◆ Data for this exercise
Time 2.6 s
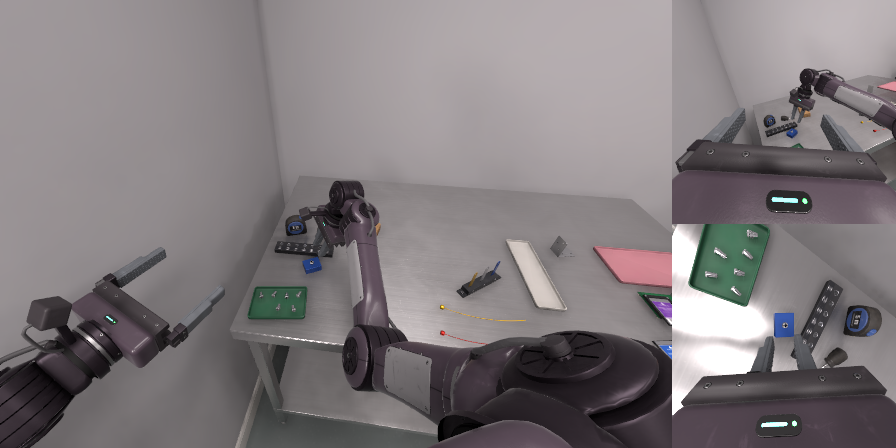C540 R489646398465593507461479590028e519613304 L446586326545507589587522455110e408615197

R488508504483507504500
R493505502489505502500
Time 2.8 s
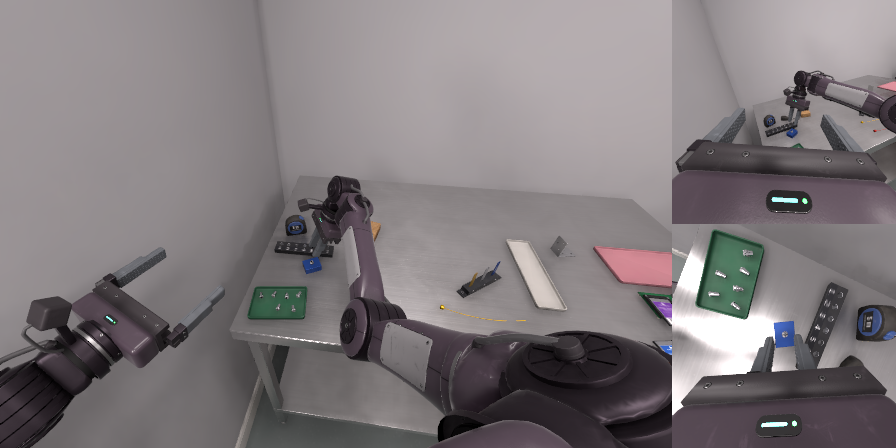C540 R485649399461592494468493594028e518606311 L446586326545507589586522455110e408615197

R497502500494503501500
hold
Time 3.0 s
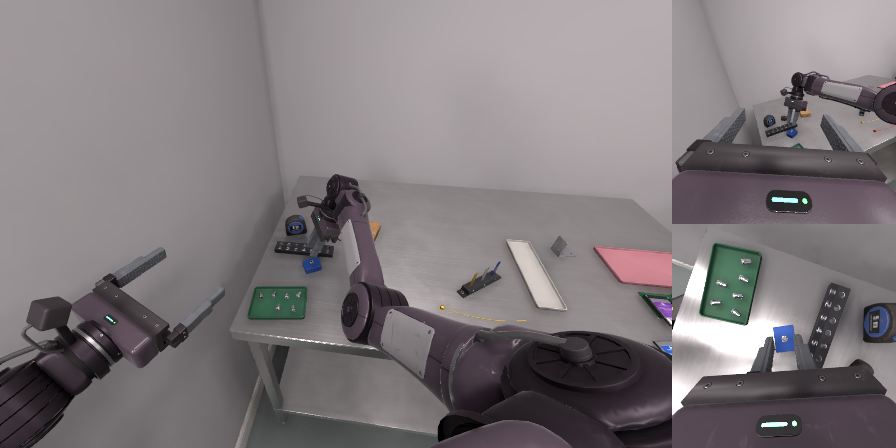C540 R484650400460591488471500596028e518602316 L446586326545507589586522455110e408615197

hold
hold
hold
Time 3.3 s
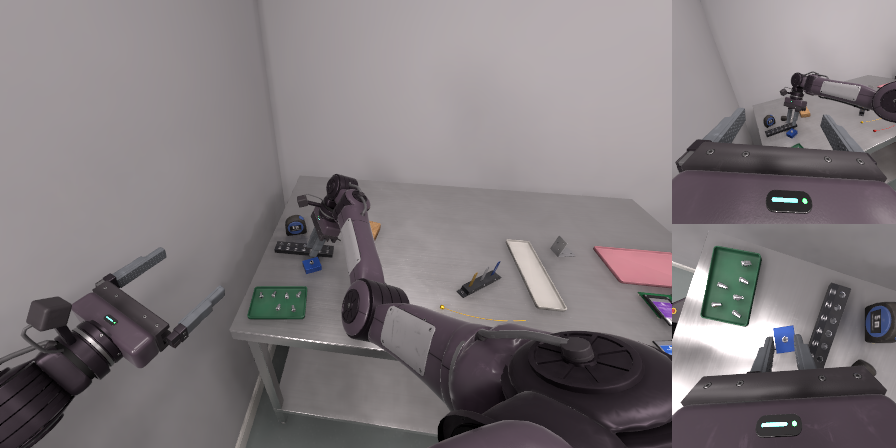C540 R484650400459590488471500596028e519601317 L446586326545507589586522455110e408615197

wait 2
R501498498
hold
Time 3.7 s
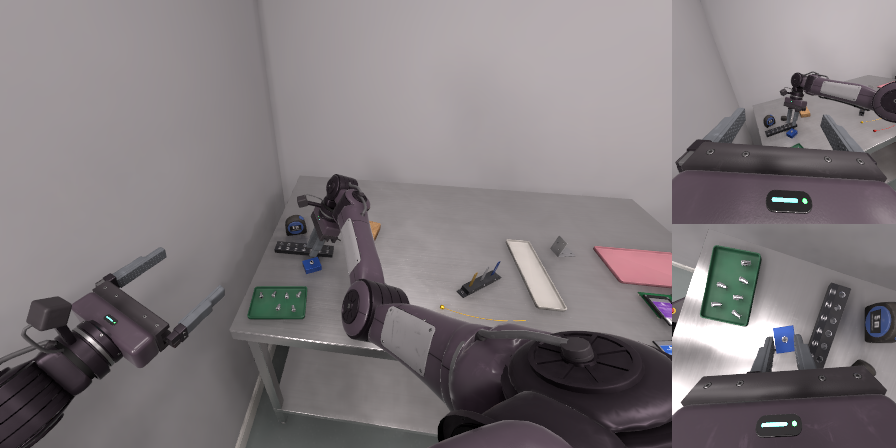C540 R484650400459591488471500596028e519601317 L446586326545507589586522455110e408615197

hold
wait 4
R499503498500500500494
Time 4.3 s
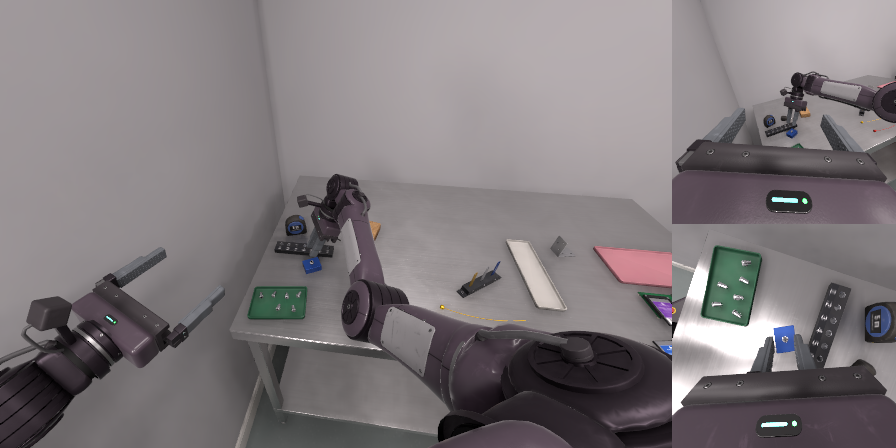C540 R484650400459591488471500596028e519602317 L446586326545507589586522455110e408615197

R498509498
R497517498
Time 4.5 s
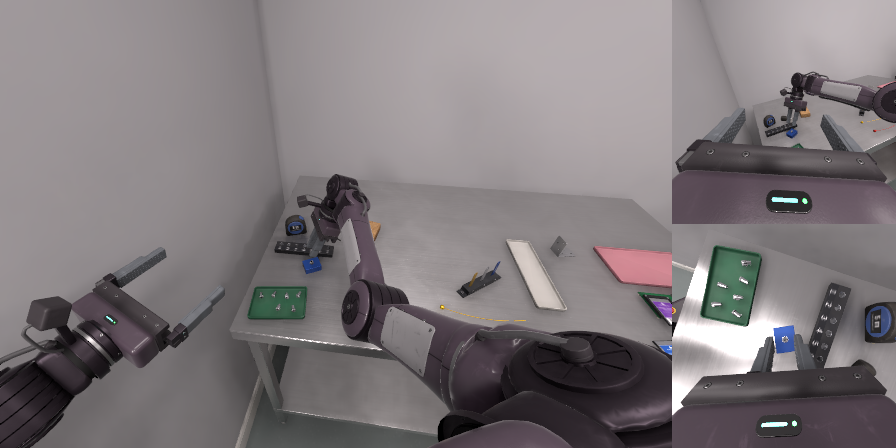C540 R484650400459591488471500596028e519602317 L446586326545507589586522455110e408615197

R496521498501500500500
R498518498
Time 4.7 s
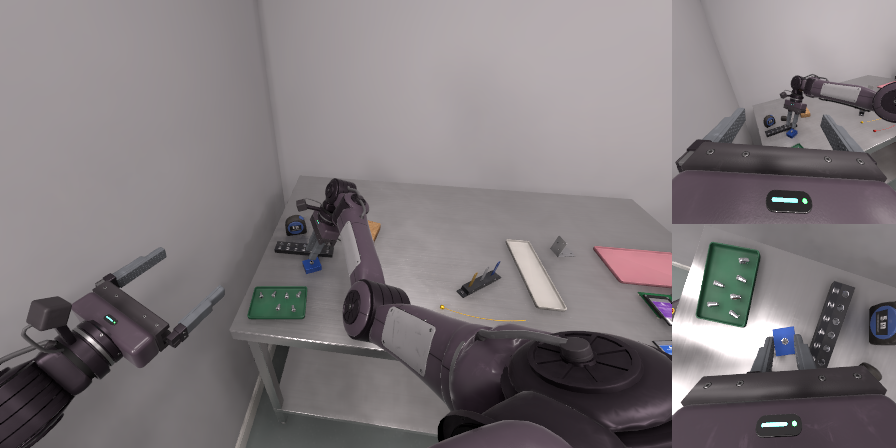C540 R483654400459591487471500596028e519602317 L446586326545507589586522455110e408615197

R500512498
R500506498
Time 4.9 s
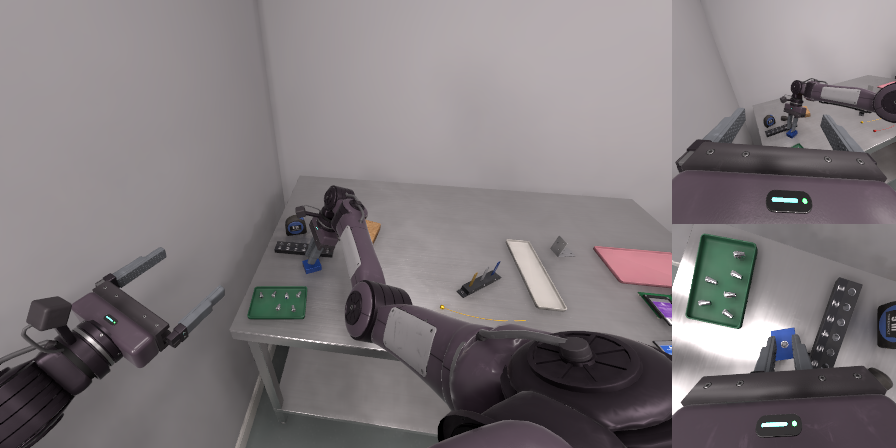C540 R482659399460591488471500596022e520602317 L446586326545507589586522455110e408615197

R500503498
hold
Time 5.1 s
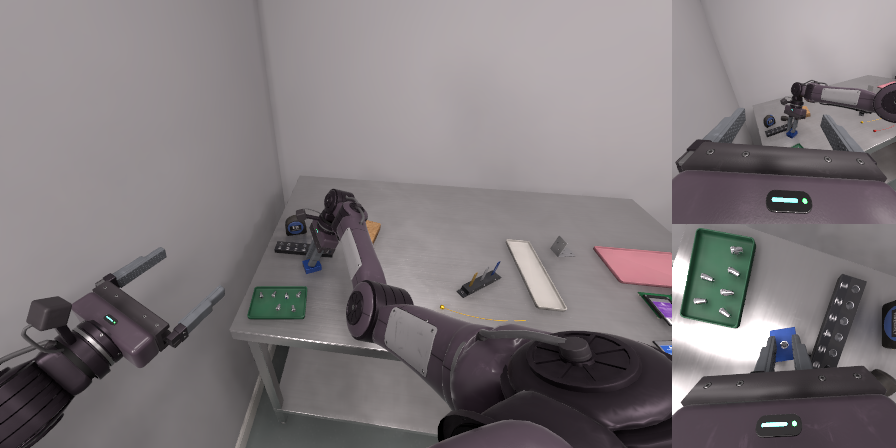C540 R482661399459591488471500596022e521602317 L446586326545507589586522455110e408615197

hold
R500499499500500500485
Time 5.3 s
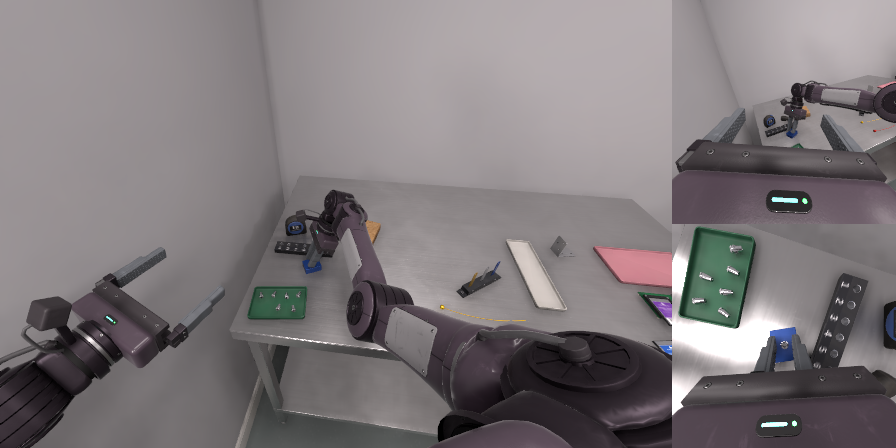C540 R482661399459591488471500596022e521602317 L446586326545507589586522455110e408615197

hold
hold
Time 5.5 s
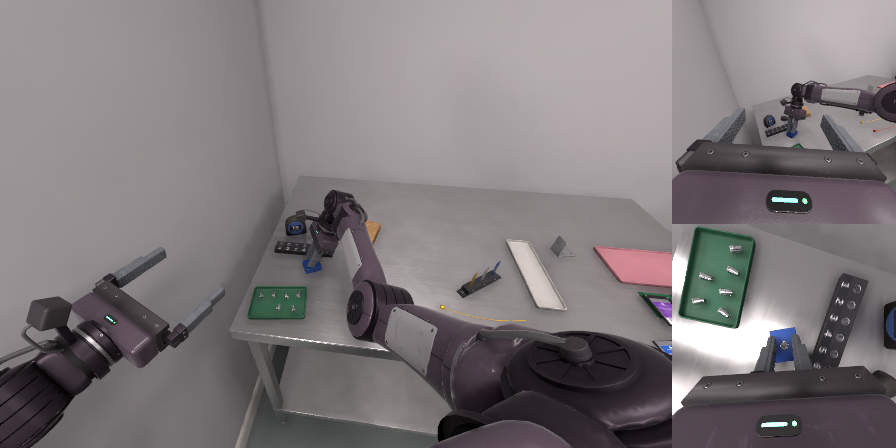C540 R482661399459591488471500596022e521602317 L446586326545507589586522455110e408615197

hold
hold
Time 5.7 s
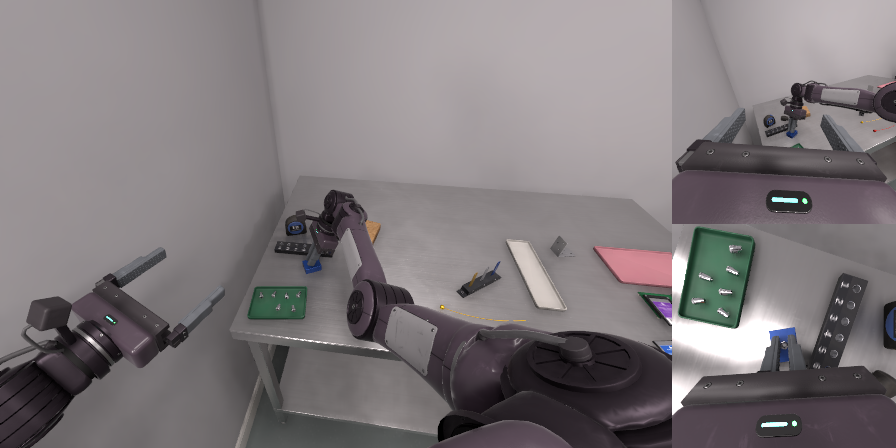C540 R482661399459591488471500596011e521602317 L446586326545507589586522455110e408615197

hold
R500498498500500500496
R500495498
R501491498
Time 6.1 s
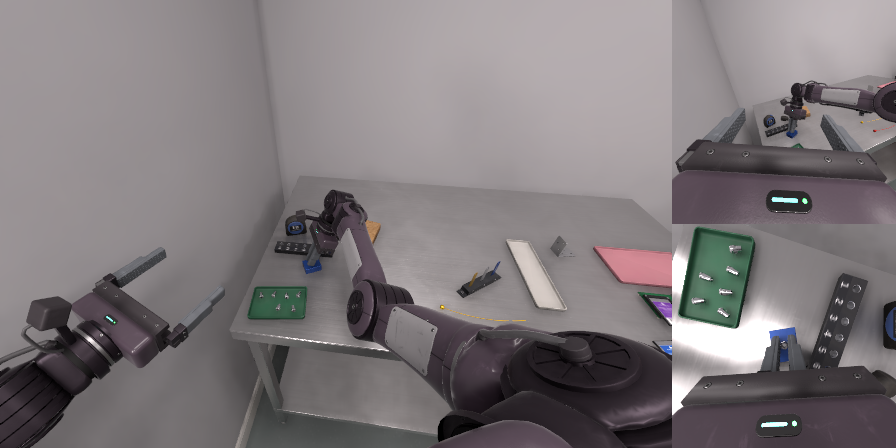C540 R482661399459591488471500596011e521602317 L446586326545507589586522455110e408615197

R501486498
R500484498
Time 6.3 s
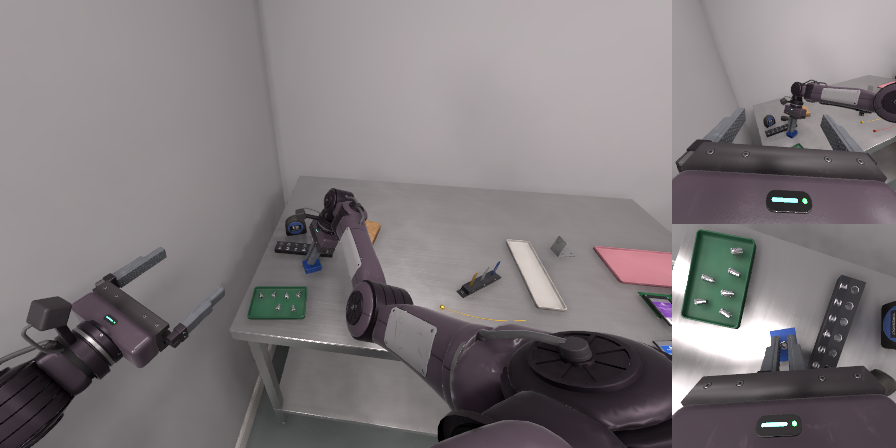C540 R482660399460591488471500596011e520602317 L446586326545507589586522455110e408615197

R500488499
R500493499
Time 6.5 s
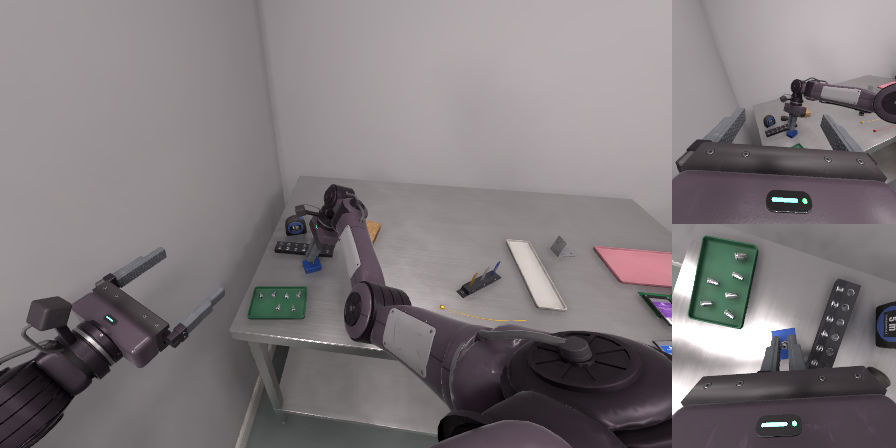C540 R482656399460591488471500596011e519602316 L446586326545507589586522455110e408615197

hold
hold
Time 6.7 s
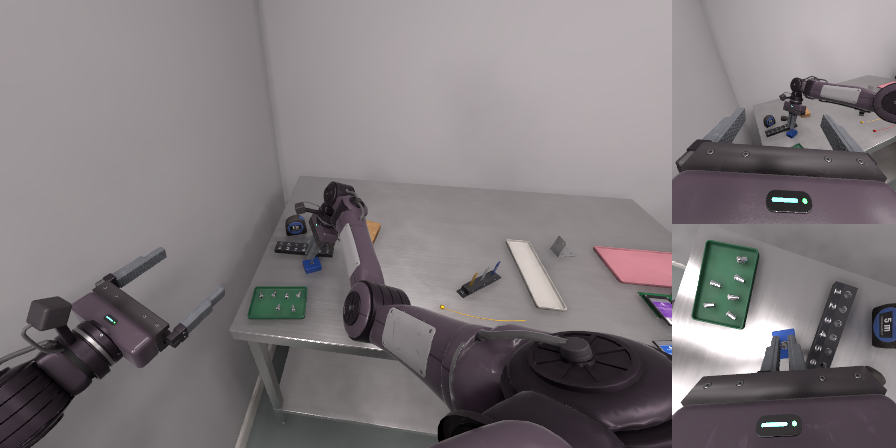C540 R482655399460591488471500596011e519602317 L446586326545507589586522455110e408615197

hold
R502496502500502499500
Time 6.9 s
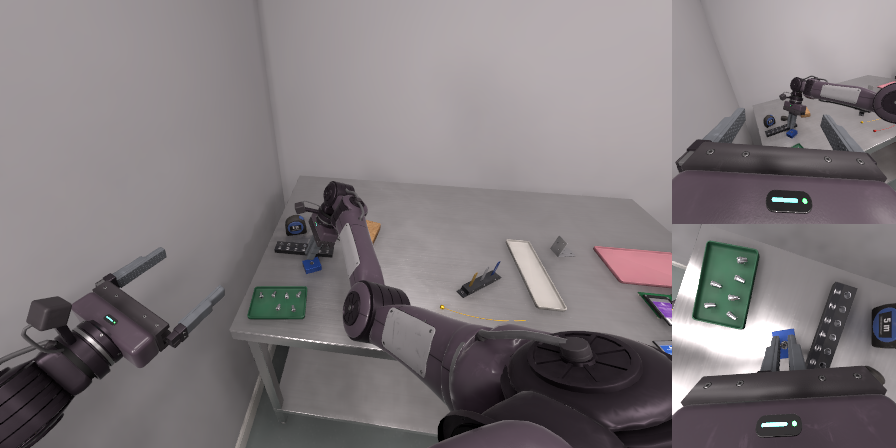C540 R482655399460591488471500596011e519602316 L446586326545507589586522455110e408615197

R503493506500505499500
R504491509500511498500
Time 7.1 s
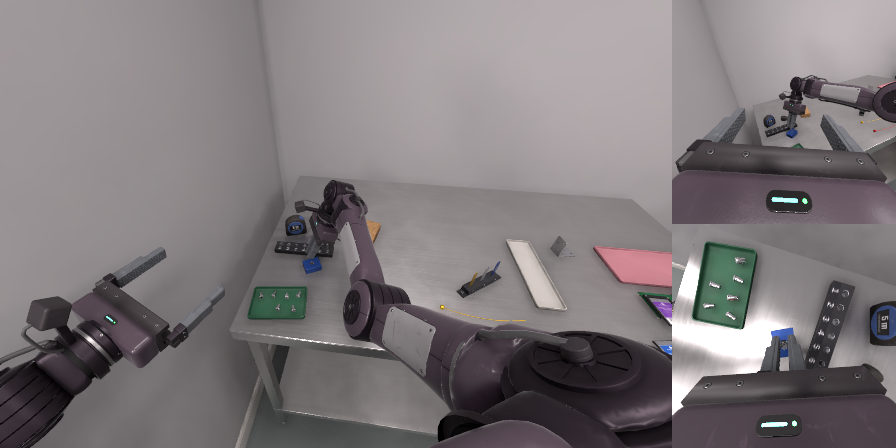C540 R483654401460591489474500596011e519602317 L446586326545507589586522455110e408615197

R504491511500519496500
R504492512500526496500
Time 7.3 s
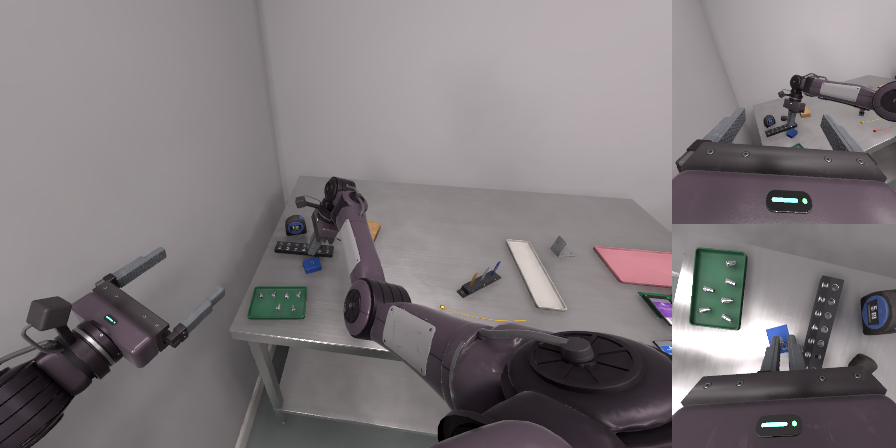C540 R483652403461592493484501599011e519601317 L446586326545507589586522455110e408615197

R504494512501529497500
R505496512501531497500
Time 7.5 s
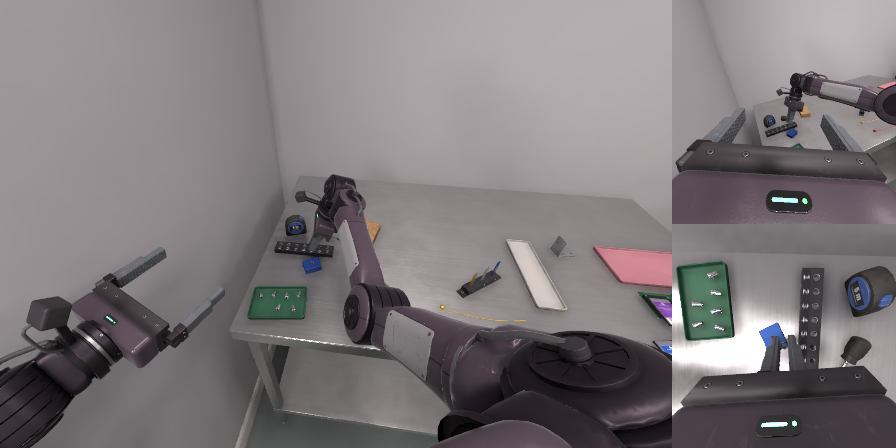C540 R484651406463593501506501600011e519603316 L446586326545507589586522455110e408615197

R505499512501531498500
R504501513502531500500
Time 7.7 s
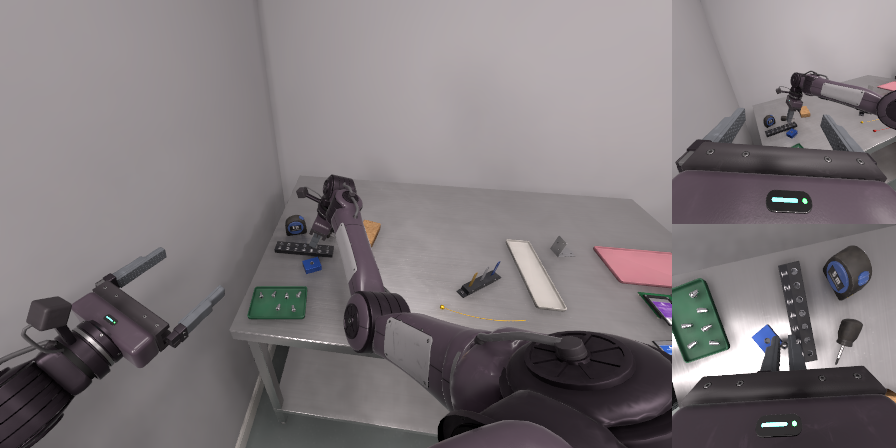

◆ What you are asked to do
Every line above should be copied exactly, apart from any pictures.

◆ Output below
Time 2.6 s
C540 R489646398465593507461479590028e519613304 L446586326545507589587522455110e408615197

R488508504483507504500
R493505502489505502500
Time 2.8 s
C540 R485649399461592494468493594028e518606311 L446586326545507589586522455110e408615197

R497502500494503501500
hold
Time 3.0 s
C540 R484650400460591488471500596028e518602316 L446586326545507589586522455110e408615197

hold
hold
hold
Time 3.3 s
C540 R484650400459590488471500596028e519601317 L446586326545507589586522455110e408615197

wait 2
R501498498
hold
Time 3.7 s
C540 R484650400459591488471500596028e519601317 L446586326545507589586522455110e408615197

hold
wait 4
R499503498500500500494
Time 4.3 s
C540 R484650400459591488471500596028e519602317 L446586326545507589586522455110e408615197

R498509498
R497517498
Time 4.5 s
C540 R484650400459591488471500596028e519602317 L446586326545507589586522455110e408615197

R496521498501500500500
R498518498
Time 4.7 s
C540 R483654400459591487471500596028e519602317 L446586326545507589586522455110e408615197

R500512498
R500506498
Time 4.9 s
C540 R482659399460591488471500596022e520602317 L446586326545507589586522455110e408615197

R500503498
hold
Time 5.1 s
C540 R482661399459591488471500596022e521602317 L446586326545507589586522455110e408615197

hold
R500499499500500500485
Time 5.3 s
C540 R482661399459591488471500596022e521602317 L446586326545507589586522455110e408615197

hold
hold
Time 5.5 s
C540 R482661399459591488471500596022e521602317 L446586326545507589586522455110e408615197

hold
hold
Time 5.7 s
C540 R482661399459591488471500596011e521602317 L446586326545507589586522455110e408615197

hold
R500498498500500500496
R500495498
R501491498
Time 6.1 s
C540 R482661399459591488471500596011e521602317 L446586326545507589586522455110e408615197

R501486498
R500484498
Time 6.3 s
C540 R482660399460591488471500596011e520602317 L446586326545507589586522455110e408615197

R500488499
R500493499
Time 6.5 s
C540 R482656399460591488471500596011e519602316 L446586326545507589586522455110e408615197

hold
hold
Time 6.7 s
C540 R482655399460591488471500596011e519602317 L446586326545507589586522455110e408615197

hold
R502496502500502499500
Time 6.9 s
C540 R482655399460591488471500596011e519602316 L446586326545507589586522455110e408615197

R503493506500505499500
R504491509500511498500
Time 7.1 s
C540 R483654401460591489474500596011e519602317 L446586326545507589586522455110e408615197

R504491511500519496500
R504492512500526496500
Time 7.3 s
C540 R483652403461592493484501599011e519601317 L446586326545507589586522455110e408615197

R504494512501529497500
R505496512501531497500
Time 7.5 s
C540 R484651406463593501506501600011e519603316 L446586326545507589586522455110e408615197

R505499512501531498500
R504501513502531500500
Time 7.7 s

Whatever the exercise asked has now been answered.